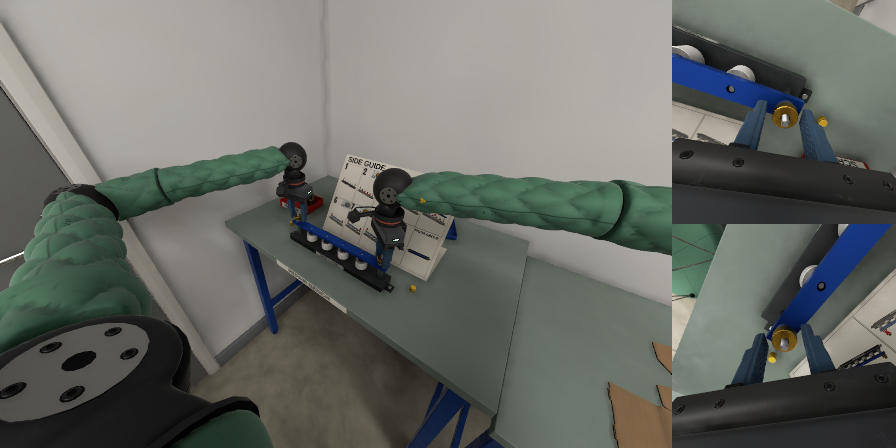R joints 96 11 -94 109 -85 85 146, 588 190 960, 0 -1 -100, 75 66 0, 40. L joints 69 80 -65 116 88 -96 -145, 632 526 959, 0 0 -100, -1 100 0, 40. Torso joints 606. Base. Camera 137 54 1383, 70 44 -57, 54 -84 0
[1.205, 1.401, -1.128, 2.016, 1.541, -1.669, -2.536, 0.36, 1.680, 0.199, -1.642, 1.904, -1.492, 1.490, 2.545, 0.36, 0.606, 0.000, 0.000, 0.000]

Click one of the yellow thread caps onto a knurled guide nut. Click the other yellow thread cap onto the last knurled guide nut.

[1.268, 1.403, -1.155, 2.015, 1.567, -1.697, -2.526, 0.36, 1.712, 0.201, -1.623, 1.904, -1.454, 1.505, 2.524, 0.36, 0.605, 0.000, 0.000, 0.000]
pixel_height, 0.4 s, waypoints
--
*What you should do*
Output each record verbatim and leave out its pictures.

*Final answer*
R joints 96 11 -94 109 -85 85 146, 588 190 960, 0 -1 -100, 75 66 0, 40. L joints 69 80 -65 116 88 -96 -145, 632 526 959, 0 0 -100, -1 100 0, 40. Torso joints 606. Base. Camera 137 54 1383, 70 44 -57, 54 -84 0
[1.205, 1.401, -1.128, 2.016, 1.541, -1.669, -2.536, 0.36, 1.680, 0.199, -1.642, 1.904, -1.492, 1.490, 2.545, 0.36, 0.606, 0.000, 0.000, 0.000]

Click one of the yellow thread caps onto a knurled guide nut. Click the other yellow thread cap onto the last knurled guide nut.

[1.268, 1.403, -1.155, 2.015, 1.567, -1.697, -2.526, 0.36, 1.712, 0.201, -1.623, 1.904, -1.454, 1.505, 2.524, 0.36, 0.605, 0.000, 0.000, 0.000]
pixel_height, 0.4 s, waypoints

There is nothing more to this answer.